这篇文章完成f2fs的segment管理结构f2fs_sm_info的创建和恢复。
build_segment_manager:首先分配容纳f2fs_sm_info的空间,然后用f2fs_super_block中的数据对f2fs_sm_info的一些关于segment数量的信息进行初始化。接着初始化其中的三个链表discard_list、wait_list、sit_entry_set。然后调用build_sit_info构建sit_info,主要是sit_info以及管理的结构的空间的分配。接着调用build_free_segmap构建free_segmap_info,这里主要完成空间的分配,并将所有的segment和section设置为脏,其修改过程在后面再完成。然后调用build_curseg来构建各种curseg_info,并完成curren segment的恢复。接着调用build_sit_entries来恢复所有的seg_entry和sec_entry,然后调用init_free_segmap来恢复free_segmap和free_secmap,接着调用build_dirty_segmap来构建dirty_seglist_info。

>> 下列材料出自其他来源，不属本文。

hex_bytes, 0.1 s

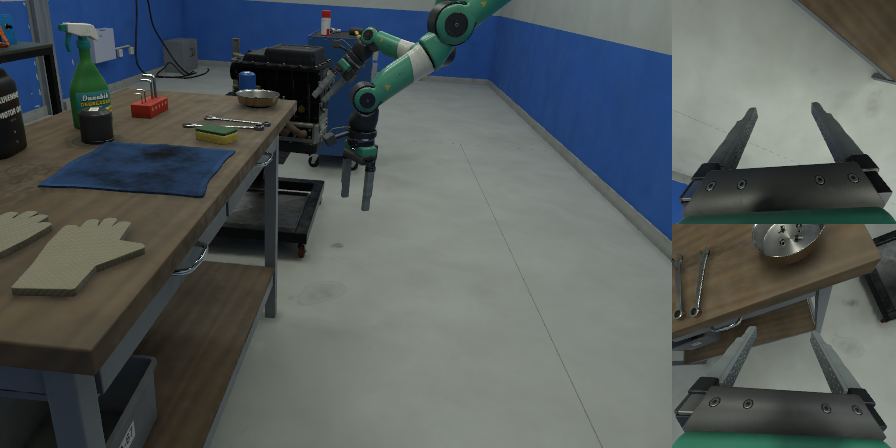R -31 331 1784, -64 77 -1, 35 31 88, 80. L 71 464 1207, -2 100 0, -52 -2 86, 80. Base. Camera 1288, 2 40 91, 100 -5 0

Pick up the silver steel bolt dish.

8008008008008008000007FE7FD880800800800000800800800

最后更新sit_info中的min和max的mtime。
int build_segment_manager(struct f2fs_sb_info *sbi)
{
struct f2fs_super_block *raw_super = F2FS_RAW_SUPER(sbi);
struct f2fs_checkpoint *ckpt = F2FS_CKPT(sbi);
struct f2fs_sm_info *sm_info;
int err;
sm_info = kzalloc(sizeof(struct f2fs_sm_info), GFP_KERNEL);
if (!sm_info)
return -ENOMEM;
sbi->sm_info = sm_info;
sm_info->seg0_blkaddr = le32_to_cpu(raw_super->segment0_blkaddr);
sm_info->main_blkaddr = le32_to_cpu(raw_super->main_blkaddr);
sm_info->segment_count = le32_to_cpu(raw_super->segment_count);
sm_info->reserved_segments = le32_to_cpu(ckpt->rsvd_segment_count);
sm_info->ovp_segments = le32_to_cpu(ckpt->overprov_segment_count);
sm_info->main_segments = le32_to_cpu(raw_super->segment_count_main);
sm_info->ssa_blkaddr = le32_to_cpu(raw_super->ssa_blkaddr);
sm_info->rec_prefree_segments = sm_info->main_segments * DEF_RECLAIM_PREFREE_SEGMENTS / 100;
if (sm_info->rec_prefree_segments > DEF_MAX_RECLAIM_PREFREE_SEGMENTS)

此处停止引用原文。